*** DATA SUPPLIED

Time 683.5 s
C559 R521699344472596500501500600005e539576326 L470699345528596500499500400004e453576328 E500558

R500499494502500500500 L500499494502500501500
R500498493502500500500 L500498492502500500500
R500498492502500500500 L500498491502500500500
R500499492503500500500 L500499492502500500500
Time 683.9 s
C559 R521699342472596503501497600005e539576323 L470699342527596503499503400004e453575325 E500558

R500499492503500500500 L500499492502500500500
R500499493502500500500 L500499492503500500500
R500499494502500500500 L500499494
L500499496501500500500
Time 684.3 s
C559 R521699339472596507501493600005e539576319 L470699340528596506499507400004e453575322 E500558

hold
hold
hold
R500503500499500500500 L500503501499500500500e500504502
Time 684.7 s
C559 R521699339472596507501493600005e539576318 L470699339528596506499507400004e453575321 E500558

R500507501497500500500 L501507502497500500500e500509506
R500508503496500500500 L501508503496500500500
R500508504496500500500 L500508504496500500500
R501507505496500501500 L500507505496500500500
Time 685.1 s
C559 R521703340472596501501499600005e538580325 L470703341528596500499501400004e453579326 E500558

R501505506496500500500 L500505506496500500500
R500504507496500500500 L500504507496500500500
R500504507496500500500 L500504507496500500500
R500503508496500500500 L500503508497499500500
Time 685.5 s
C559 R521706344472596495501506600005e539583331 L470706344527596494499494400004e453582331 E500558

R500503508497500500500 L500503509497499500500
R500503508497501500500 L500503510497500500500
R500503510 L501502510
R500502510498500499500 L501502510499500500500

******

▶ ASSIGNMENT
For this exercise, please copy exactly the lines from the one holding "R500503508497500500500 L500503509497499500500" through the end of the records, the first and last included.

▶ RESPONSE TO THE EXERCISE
R500503508497500500500 L500503509497499500500
R500503508497501500500 L500503510497500500500
R500503510 L501502510
R500502510498500499500 L501502510499500500500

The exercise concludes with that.